Circle has used its blacklisting capability before. The company can unilaterally freeze any USDC held at a specific Ethereum address, a power baked into the USDC smart contract itself. It’s a compliance tool that the firm has deployed in response to law enforcement requests, sanctions violations, and cases of suspected fraud. This is one of the more high-profile instances, though, because it didn’t just freeze one bad actor’s wallet. It froze an entire protocol’s smart contract, catching every user’s funds in the net.

The privacy paradox

The irony here is thick enough to cut with a knife. Zama built its entire value proposition around privacy and confidentiality, using cutting-edge cryptographic techniques to shield on-chain activity. But the foundation of that privacy product was USDC, a stablecoin whose issuer maintains a master key to freeze any balance, anywhere, at any time.

Both Tether and Circle maintain blacklisting capabilities, and both have used them. But the Zama freeze puts the tension into especially sharp relief because the affected protocol was explicitly designed for privacy.

What this means for investors

For anyone holding positions in privacy-focused DeFi projects, this is a case study in dependency risk.
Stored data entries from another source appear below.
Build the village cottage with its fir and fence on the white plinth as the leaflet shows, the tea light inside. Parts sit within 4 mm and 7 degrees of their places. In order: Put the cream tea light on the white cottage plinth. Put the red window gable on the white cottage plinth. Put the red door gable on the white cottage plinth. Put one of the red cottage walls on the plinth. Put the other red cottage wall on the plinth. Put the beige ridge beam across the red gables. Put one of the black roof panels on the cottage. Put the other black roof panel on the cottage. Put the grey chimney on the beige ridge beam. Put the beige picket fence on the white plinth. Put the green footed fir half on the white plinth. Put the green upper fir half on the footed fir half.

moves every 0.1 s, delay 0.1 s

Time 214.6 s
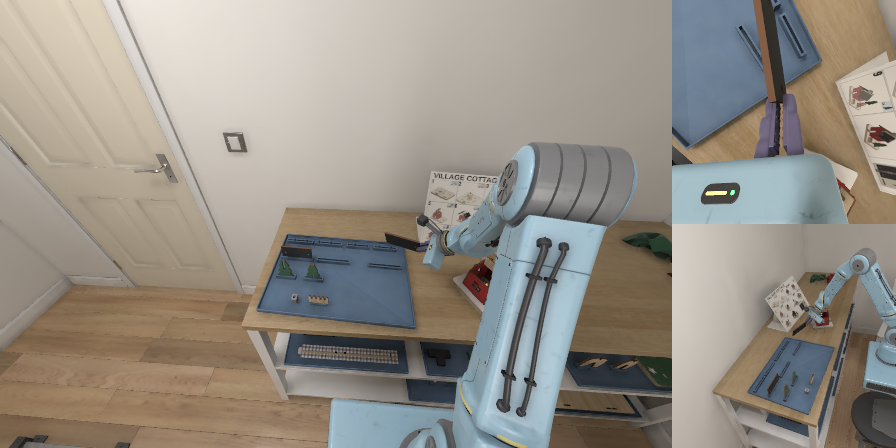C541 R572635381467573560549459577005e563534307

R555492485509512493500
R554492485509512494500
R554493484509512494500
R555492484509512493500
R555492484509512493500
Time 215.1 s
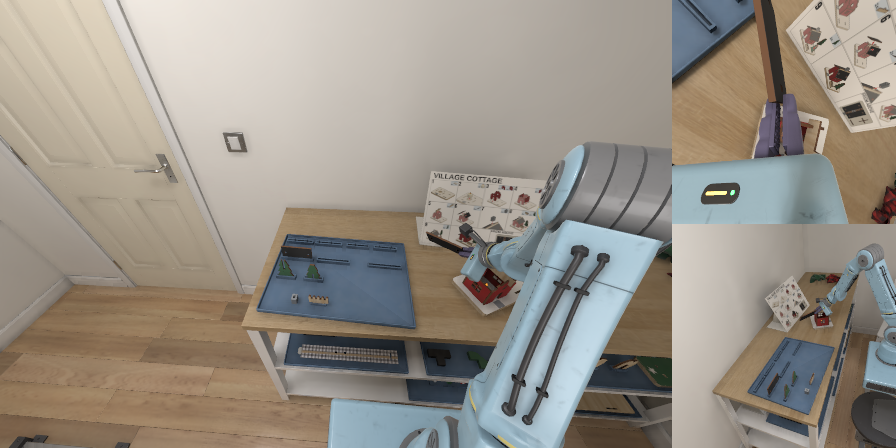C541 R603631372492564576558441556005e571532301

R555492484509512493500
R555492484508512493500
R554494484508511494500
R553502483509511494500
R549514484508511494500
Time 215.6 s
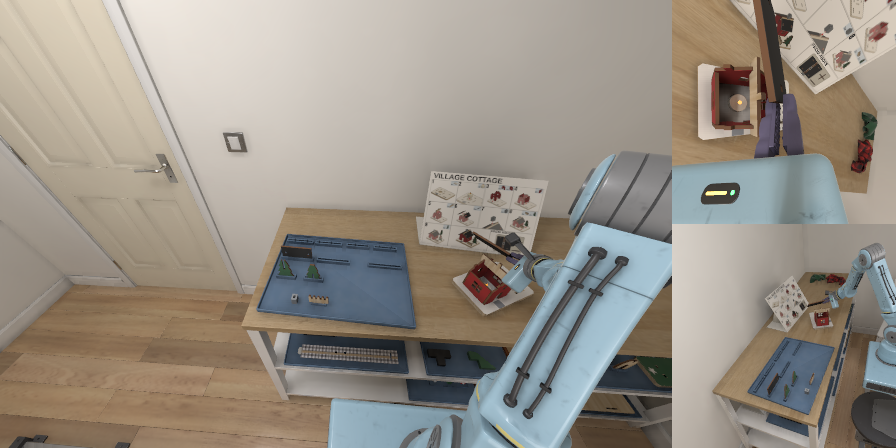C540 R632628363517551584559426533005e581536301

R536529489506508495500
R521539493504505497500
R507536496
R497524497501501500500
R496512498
Zama’s token price decline following the freeze reflects a market repricing of that risk in real time. If your privacy protocol depends on a centralized stablecoin, your privacy is only as strong as the issuer’s willingness to let it exist.
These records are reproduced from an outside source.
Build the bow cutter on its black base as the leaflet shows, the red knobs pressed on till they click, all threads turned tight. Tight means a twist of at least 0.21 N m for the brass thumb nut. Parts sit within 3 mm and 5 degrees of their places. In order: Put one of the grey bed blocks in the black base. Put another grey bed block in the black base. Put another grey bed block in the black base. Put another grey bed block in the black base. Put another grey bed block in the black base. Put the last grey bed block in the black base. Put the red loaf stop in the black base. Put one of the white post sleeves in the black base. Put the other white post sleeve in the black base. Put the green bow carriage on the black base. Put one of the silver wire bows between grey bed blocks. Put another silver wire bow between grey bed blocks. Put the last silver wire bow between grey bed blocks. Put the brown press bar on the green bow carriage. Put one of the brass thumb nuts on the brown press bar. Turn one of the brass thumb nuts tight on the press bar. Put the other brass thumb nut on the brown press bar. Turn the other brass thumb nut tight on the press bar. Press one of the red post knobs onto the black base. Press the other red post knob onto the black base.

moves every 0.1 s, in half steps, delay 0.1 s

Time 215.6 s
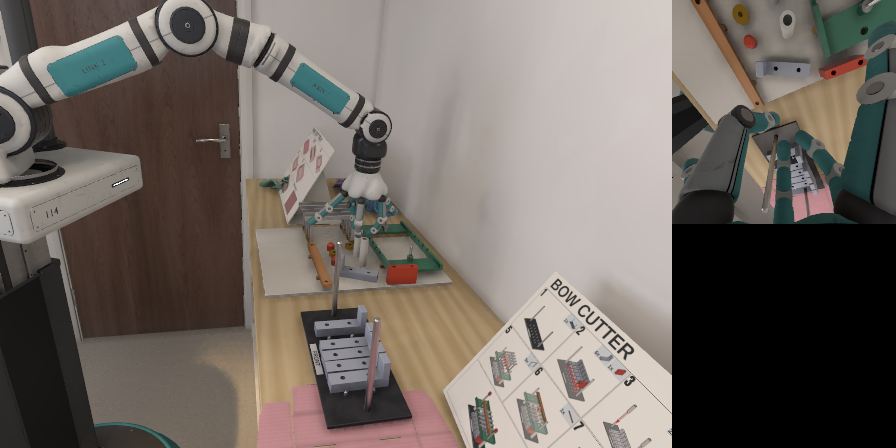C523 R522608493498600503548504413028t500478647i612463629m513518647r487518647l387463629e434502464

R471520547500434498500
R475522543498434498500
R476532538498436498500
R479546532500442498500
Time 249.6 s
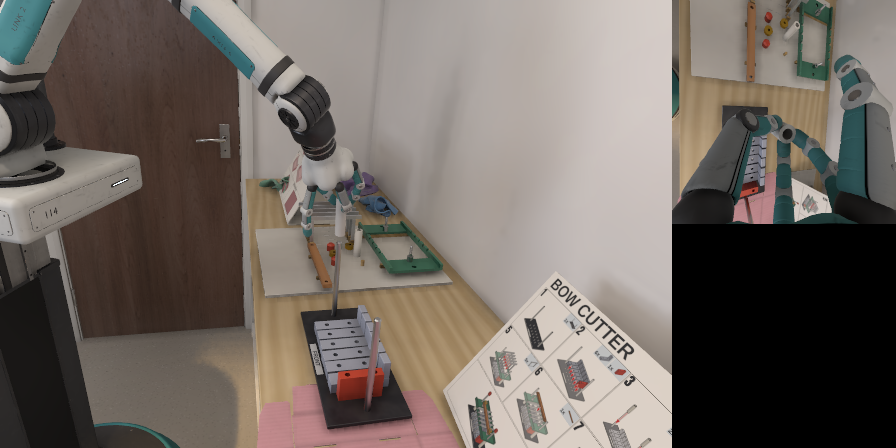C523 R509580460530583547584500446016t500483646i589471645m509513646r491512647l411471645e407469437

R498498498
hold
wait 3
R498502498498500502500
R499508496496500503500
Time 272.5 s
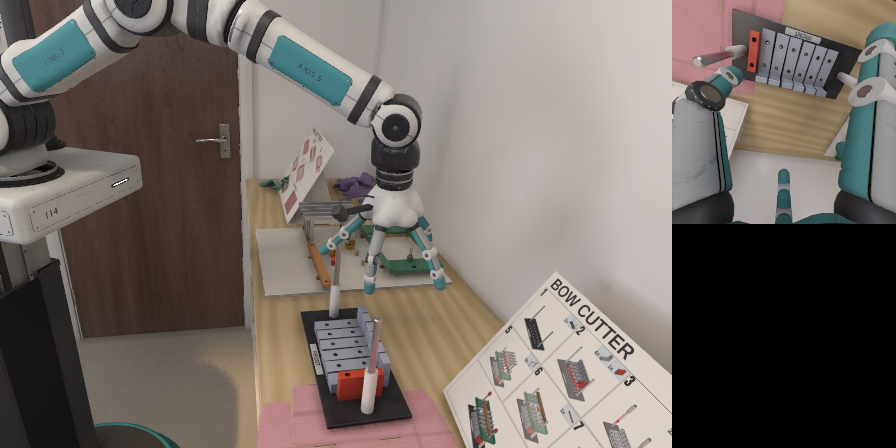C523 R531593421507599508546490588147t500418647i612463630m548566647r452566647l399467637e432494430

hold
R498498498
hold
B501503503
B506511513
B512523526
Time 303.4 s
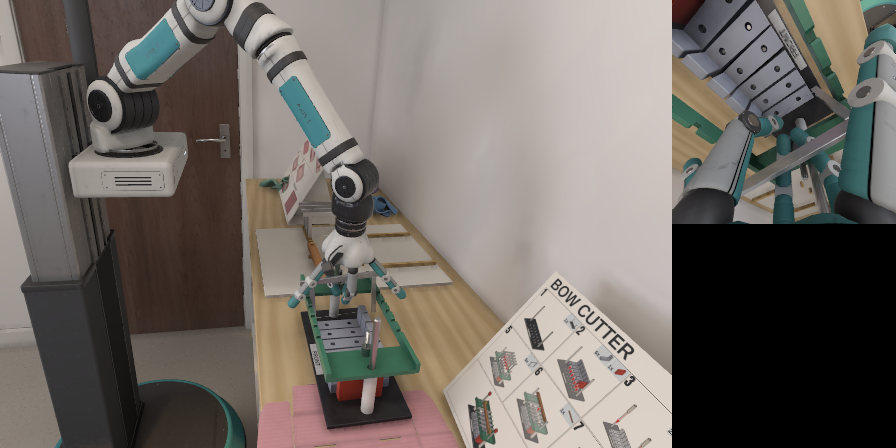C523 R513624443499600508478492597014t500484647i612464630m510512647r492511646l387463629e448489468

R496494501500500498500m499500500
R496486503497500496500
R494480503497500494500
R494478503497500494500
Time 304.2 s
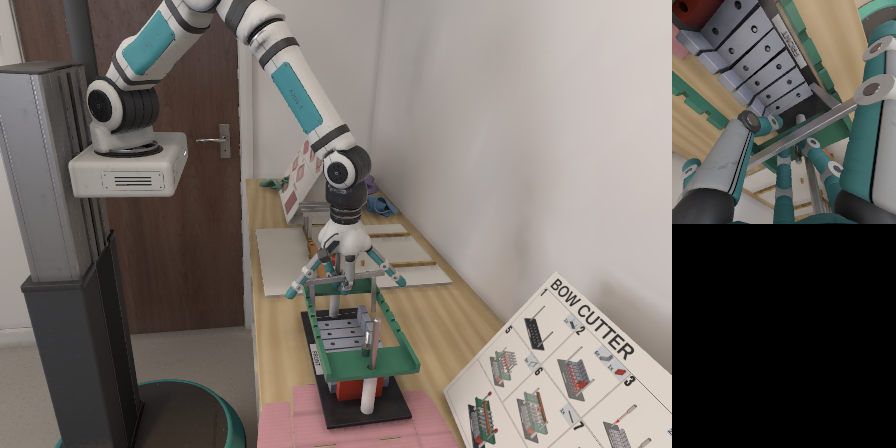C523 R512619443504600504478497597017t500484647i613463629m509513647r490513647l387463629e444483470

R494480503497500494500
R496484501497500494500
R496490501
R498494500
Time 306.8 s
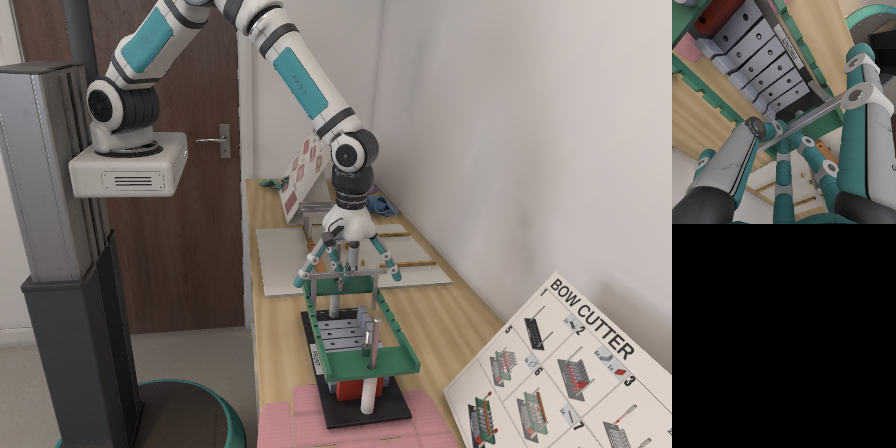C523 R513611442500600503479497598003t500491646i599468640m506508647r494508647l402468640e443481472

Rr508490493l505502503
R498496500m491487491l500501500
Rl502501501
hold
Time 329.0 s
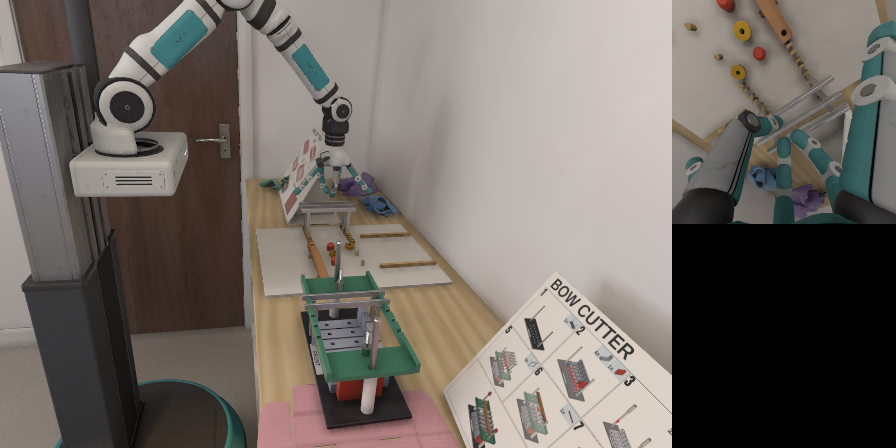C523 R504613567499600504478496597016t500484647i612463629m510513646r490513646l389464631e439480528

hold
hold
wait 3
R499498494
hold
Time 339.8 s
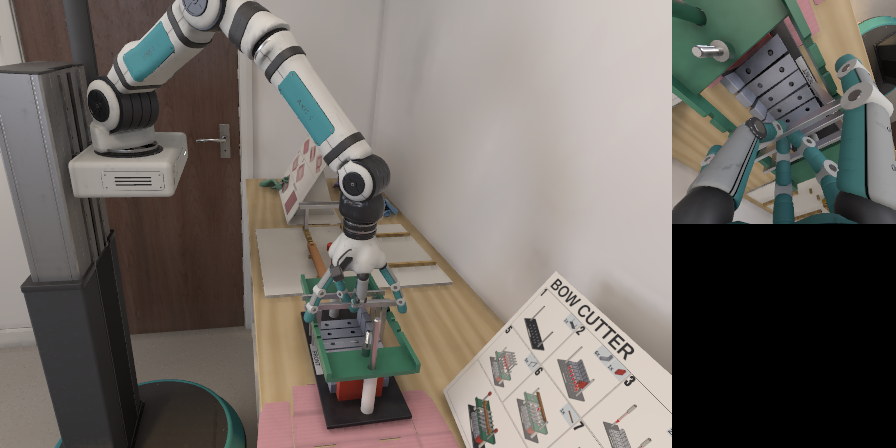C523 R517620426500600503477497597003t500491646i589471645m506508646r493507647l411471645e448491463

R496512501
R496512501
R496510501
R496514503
There’s also the Overnight Finance angle to watch. If the rug pull allegations are confirmed and the $12.4 million deposit is definitively traced to fraudulent activity, Circle’s freeze will look like a responsible compliance action. If the situation is murkier, with Overnight Finance disputing the allegations or the wallet link proving tenuous, then the freeze starts to look like collateral damage inflicted on Zama’s legitimate users.

Either way, $12.6 million in user funds sits frozen with no public timeline for resolution.